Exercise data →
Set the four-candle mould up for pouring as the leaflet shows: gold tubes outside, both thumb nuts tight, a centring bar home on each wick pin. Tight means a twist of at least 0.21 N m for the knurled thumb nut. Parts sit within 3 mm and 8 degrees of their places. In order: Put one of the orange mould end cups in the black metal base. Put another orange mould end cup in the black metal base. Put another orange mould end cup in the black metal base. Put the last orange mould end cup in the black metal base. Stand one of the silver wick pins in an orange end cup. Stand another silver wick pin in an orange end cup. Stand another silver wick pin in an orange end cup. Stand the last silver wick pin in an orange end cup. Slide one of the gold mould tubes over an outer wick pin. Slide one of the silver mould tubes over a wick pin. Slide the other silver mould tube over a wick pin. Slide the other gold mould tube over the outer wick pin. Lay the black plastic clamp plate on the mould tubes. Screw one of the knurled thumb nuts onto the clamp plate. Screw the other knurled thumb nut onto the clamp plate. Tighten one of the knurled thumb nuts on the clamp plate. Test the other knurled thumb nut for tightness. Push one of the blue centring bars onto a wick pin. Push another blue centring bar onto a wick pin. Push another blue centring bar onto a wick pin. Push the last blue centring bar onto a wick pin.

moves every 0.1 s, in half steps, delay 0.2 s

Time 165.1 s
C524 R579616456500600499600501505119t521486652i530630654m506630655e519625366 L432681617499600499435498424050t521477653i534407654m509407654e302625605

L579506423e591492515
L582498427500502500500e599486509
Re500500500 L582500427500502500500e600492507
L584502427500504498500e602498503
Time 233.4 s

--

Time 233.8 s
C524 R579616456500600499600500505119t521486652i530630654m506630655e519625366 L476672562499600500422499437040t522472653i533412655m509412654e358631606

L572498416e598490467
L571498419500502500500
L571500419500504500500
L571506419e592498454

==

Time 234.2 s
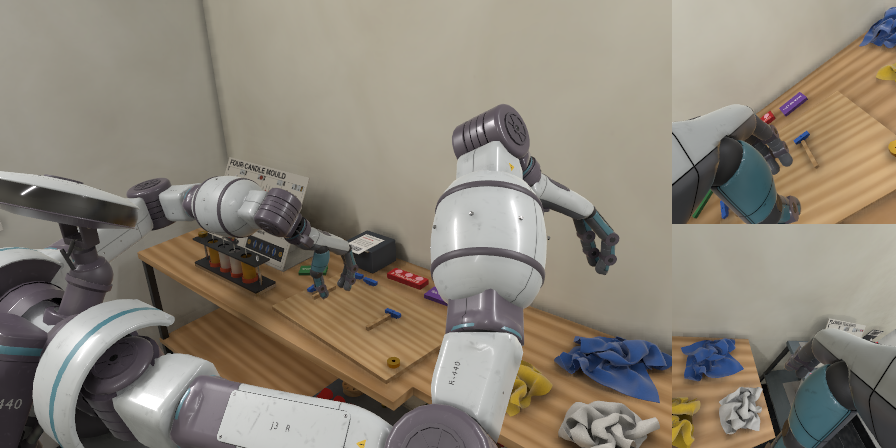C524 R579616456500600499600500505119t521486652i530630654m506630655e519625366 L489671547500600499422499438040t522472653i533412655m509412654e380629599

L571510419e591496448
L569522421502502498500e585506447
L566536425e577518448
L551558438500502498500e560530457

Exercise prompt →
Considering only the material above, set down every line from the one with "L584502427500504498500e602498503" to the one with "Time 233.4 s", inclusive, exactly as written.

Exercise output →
L584502427500504498500e602498503
Time 233.4 s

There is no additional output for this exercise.